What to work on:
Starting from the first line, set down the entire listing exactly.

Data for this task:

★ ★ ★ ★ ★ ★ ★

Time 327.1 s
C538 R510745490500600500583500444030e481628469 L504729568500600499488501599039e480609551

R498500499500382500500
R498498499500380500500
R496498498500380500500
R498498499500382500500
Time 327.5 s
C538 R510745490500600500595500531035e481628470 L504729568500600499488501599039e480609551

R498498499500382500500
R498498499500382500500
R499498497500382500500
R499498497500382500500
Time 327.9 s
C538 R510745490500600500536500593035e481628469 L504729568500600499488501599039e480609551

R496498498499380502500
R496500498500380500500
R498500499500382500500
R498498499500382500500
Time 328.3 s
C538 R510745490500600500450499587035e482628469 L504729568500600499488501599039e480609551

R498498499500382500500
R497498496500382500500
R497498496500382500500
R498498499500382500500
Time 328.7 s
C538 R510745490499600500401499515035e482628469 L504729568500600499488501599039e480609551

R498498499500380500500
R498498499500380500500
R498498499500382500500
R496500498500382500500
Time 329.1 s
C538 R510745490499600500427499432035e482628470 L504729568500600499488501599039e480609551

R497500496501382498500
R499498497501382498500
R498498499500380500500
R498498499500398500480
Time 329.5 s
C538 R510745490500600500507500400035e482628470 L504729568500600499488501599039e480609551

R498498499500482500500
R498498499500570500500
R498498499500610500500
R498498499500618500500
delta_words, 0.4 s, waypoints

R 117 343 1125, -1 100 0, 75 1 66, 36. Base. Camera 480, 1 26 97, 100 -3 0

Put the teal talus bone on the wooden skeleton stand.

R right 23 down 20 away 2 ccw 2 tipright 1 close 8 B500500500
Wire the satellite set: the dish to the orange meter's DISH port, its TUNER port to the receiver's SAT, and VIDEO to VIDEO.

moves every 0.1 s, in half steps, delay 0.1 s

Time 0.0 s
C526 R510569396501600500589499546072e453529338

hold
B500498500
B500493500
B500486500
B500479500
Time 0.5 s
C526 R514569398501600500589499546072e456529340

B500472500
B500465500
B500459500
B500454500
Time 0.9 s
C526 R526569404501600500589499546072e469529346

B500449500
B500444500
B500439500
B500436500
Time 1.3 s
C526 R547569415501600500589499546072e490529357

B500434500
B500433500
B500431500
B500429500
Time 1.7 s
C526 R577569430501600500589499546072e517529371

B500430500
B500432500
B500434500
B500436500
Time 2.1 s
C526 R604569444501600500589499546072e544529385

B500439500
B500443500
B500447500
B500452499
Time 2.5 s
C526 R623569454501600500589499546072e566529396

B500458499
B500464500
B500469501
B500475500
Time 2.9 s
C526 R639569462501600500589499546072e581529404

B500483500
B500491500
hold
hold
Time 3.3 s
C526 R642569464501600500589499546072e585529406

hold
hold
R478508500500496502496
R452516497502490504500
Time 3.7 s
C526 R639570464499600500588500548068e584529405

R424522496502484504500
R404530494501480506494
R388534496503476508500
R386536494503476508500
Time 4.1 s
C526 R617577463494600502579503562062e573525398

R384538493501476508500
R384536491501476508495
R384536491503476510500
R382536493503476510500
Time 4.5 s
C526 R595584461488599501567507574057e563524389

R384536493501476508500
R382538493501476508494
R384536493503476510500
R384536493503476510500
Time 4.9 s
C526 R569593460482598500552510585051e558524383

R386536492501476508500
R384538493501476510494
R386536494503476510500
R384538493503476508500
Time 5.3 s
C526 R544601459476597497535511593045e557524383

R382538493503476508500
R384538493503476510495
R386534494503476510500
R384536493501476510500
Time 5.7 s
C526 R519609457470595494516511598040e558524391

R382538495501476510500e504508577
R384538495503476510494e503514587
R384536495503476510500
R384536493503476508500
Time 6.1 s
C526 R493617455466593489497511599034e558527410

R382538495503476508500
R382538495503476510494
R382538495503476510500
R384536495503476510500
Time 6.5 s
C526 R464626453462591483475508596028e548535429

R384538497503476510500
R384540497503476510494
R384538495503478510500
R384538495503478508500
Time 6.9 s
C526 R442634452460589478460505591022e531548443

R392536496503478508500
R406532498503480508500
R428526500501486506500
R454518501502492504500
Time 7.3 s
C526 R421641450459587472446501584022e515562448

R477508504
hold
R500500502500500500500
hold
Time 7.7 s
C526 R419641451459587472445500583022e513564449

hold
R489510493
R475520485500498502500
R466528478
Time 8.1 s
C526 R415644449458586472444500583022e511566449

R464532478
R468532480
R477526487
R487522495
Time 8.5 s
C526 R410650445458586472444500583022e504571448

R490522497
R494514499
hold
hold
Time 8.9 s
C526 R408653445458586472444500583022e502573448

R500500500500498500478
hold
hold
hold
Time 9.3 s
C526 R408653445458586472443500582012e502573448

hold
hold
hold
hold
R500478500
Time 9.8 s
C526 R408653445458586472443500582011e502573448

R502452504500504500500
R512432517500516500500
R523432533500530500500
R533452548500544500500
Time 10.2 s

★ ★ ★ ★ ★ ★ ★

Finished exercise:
Time 327.1 s
C538 R510745490500600500583500444030e481628469 L504729568500600499488501599039e480609551

R498500499500382500500
R498498499500380500500
R496498498500380500500
R498498499500382500500
Time 327.5 s
C538 R510745490500600500595500531035e481628470 L504729568500600499488501599039e480609551

R498498499500382500500
R498498499500382500500
R499498497500382500500
R499498497500382500500
Time 327.9 s
C538 R510745490500600500536500593035e481628469 L504729568500600499488501599039e480609551

R496498498499380502500
R496500498500380500500
R498500499500382500500
R498498499500382500500
Time 328.3 s
C538 R510745490500600500450499587035e482628469 L504729568500600499488501599039e480609551

R498498499500382500500
R497498496500382500500
R497498496500382500500
R498498499500382500500
Time 328.7 s
C538 R510745490499600500401499515035e482628469 L504729568500600499488501599039e480609551

R498498499500380500500
R498498499500380500500
R498498499500382500500
R496500498500382500500
Time 329.1 s
C538 R510745490499600500427499432035e482628470 L504729568500600499488501599039e480609551

R497500496501382498500
R499498497501382498500
R498498499500380500500
R498498499500398500480
Time 329.5 s
C538 R510745490500600500507500400035e482628470 L504729568500600499488501599039e480609551

R498498499500482500500
R498498499500570500500
R498498499500610500500
R498498499500618500500
delta_words, 0.4 s, waypoints

R 117 343 1125, -1 100 0, 75 1 66, 36. Base. Camera 480, 1 26 97, 100 -3 0

Put the teal talus bone on the wooden skeleton stand.

R right 23 down 20 away 2 ccw 2 tipright 1 close 8 B500500500
Wire the satellite set: the dish to the orange meter's DISH port, its TUNER port to the receiver's SAT, and VIDEO to VIDEO.

moves every 0.1 s, in half steps, delay 0.1 s

Time 0.0 s
C526 R510569396501600500589499546072e453529338

hold
B500498500
B500493500
B500486500
B500479500
Time 0.5 s
C526 R514569398501600500589499546072e456529340

B500472500
B500465500
B500459500
B500454500
Time 0.9 s
C526 R526569404501600500589499546072e469529346

B500449500
B500444500
B500439500
B500436500
Time 1.3 s
C526 R547569415501600500589499546072e490529357

B500434500
B500433500
B500431500
B500429500
Time 1.7 s
C526 R577569430501600500589499546072e517529371

B500430500
B500432500
B500434500
B500436500
Time 2.1 s
C526 R604569444501600500589499546072e544529385

B500439500
B500443500
B500447500
B500452499
Time 2.5 s
C526 R623569454501600500589499546072e566529396

B500458499
B500464500
B500469501
B500475500
Time 2.9 s
C526 R639569462501600500589499546072e581529404

B500483500
B500491500
hold
hold
Time 3.3 s
C526 R642569464501600500589499546072e585529406

hold
hold
R478508500500496502496
R452516497502490504500
Time 3.7 s
C526 R639570464499600500588500548068e584529405

R424522496502484504500
R404530494501480506494
R388534496503476508500
R386536494503476508500
Time 4.1 s
C526 R617577463494600502579503562062e573525398

R384538493501476508500
R384536491501476508495
R384536491503476510500
R382536493503476510500
Time 4.5 s
C526 R595584461488599501567507574057e563524389

R384536493501476508500
R382538493501476508494
R384536493503476510500
R384536493503476510500
Time 4.9 s
C526 R569593460482598500552510585051e558524383

R386536492501476508500
R384538493501476510494
R386536494503476510500
R384538493503476508500
Time 5.3 s
C526 R544601459476597497535511593045e557524383

R382538493503476508500
R384538493503476510495
R386534494503476510500
R384536493501476510500
Time 5.7 s
C526 R519609457470595494516511598040e558524391

R382538495501476510500e504508577
R384538495503476510494e503514587
R384536495503476510500
R384536493503476508500
Time 6.1 s
C526 R493617455466593489497511599034e558527410

R382538495503476508500
R382538495503476510494
R382538495503476510500
R384536495503476510500
Time 6.5 s
C526 R464626453462591483475508596028e548535429

R384538497503476510500
R384540497503476510494
R384538495503478510500
R384538495503478508500
Time 6.9 s
C526 R442634452460589478460505591022e531548443

R392536496503478508500
R406532498503480508500
R428526500501486506500
R454518501502492504500
Time 7.3 s
C526 R421641450459587472446501584022e515562448

R477508504
hold
R500500502500500500500
hold
Time 7.7 s
C526 R419641451459587472445500583022e513564449

hold
R489510493
R475520485500498502500
R466528478
Time 8.1 s
C526 R415644449458586472444500583022e511566449

R464532478
R468532480
R477526487
R487522495
Time 8.5 s
C526 R410650445458586472444500583022e504571448

R490522497
R494514499
hold
hold
Time 8.9 s
C526 R408653445458586472444500583022e502573448

R500500500500498500478
hold
hold
hold
Time 9.3 s
C526 R408653445458586472443500582012e502573448

hold
hold
hold
hold
R500478500
Time 9.8 s
C526 R408653445458586472443500582011e502573448

R502452504500504500500
R512432517500516500500
R523432533500530500500
R533452548500544500500
Time 10.2 s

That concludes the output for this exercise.